As kinetics data becomes easier to obtain, this is an approach that more and more chemists will use, says van der Graaf. “More and more we’ll start to understand the actual chemistry and biology such that we can design on- and off-rates. Then I think we’ll start to look at how that fundamentally changes the pharmacology – not just in terms of potency or dosing frequency but whether we can fundamentally change side effects too”.
Waring predicts that another future application of binding kinetics will be in developing drugs where shorter durations of action are desirable. For example, in the cancer field, short-acting compounds could give more flexibility in modulating the duration of the pharmacodynamic effects making it easier to manage the efficacy versus toxicity profile of compounds. “If you want a short-acting compound, you wouldn’t want a very slow off-rate, as you won’t be able to control the duration of effect as easily by dose scheduling. So, it might be that in certain cases, reasonably rapid dissociation is desirable. In future, perhaps we’ll be able to use binding kinetics to help us better design drugs with different kinetic properties depending on which mechanism is being targeted and what the likely side effects might be.”
1. Swinney, D. (2004) Biochemical mechanisms of drug action: what does it take for success? Nat Rev Drug Discov. 3: 801–808
2. Swinney, D. (2006) Can binding kinetics translate to a clinically differentiated drug? From theory to practice. Letters Drug Design Discov. 3: 569–574
3. Swinney, D. (2008) Applications of binding kinetics to drug discovery.

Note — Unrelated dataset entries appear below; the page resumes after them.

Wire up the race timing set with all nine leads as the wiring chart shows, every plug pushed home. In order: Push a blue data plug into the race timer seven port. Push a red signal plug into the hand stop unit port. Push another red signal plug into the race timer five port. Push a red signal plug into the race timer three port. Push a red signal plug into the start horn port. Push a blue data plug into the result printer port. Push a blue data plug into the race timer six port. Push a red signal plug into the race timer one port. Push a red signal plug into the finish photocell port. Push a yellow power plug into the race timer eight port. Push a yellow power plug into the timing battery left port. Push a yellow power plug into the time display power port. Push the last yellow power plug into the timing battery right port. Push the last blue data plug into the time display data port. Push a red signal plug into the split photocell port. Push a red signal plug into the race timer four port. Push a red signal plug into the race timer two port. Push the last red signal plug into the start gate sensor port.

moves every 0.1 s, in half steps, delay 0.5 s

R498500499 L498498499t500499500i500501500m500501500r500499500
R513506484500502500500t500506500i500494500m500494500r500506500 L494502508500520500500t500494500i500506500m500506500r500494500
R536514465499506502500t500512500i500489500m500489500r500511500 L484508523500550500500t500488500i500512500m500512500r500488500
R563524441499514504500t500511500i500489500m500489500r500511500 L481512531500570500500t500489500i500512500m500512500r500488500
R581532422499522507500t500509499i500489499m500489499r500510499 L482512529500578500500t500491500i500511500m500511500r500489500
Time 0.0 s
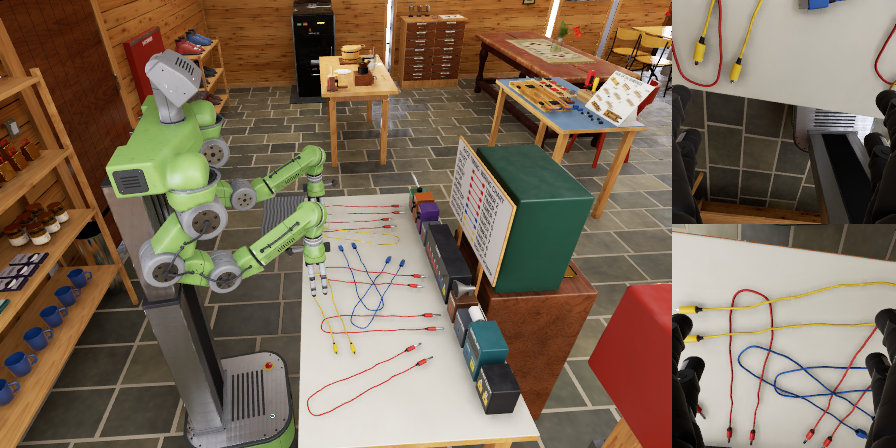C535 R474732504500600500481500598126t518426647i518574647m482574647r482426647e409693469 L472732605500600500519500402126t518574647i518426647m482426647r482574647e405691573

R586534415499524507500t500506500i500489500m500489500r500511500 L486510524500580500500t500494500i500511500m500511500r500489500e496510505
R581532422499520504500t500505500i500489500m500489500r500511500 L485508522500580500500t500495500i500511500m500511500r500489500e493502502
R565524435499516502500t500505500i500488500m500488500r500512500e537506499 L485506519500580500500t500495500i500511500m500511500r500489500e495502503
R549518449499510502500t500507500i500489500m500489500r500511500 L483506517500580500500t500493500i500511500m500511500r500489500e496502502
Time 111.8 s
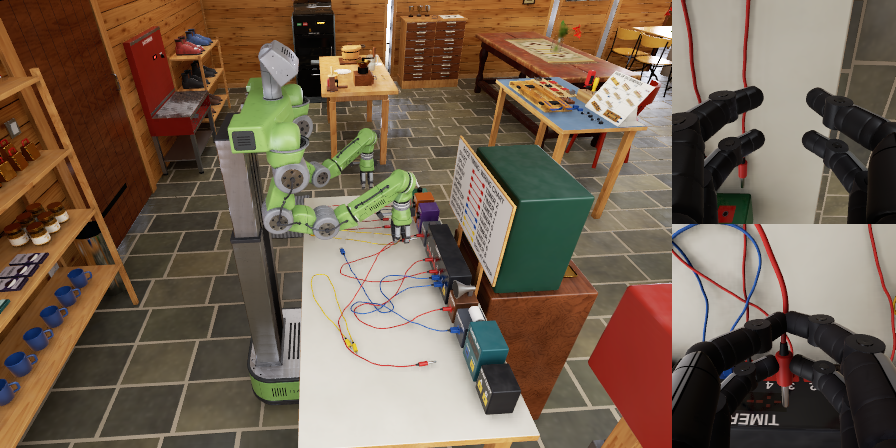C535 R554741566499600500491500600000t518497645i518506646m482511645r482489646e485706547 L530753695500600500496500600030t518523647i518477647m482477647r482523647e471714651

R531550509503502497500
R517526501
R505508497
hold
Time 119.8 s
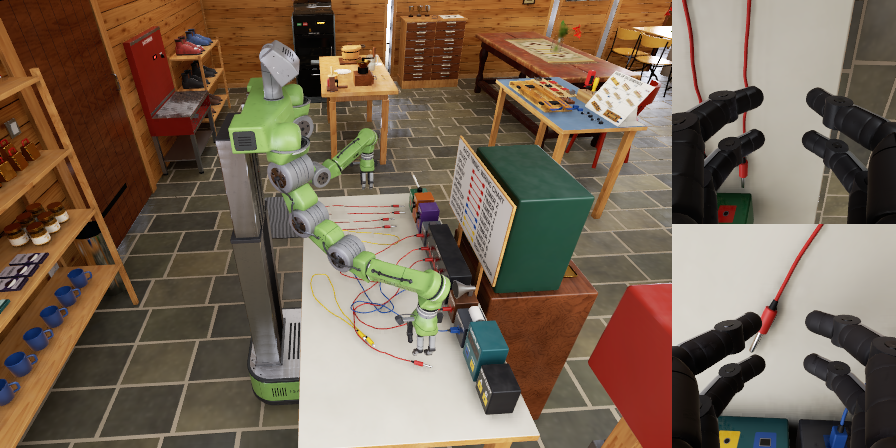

Pharm Med. 22: 23-34
4. Swinney, D. (2009) The role of binding kinetics in therapeutically useful drug action. Curr Opin Drug Discov Devel. 12: 31-9
5. Schuetz, DA, et al. (2017) Kinetics for Drug Discovery: an industry-driven effort to target drug residence time. Drug Discov Today 22: 896-911
6. Dahl, G and Akerud, T. (2013) Pharmacokinetics and the drug–target residence time concept. Drug Discov Today. 18: 697-707
7. Folmer, R. (2018) Drug target residence time: a misleading concept. Drug Discov Today. 23: 12-16
8. Sykes, DA et al. (2017) Extrapyramidal side effects of antipsychotics are linked to their association kinetics at dopamine D2 receptors. Nat. Commun. 8: 763. doi: 10.1038/s41467-017-00716-z.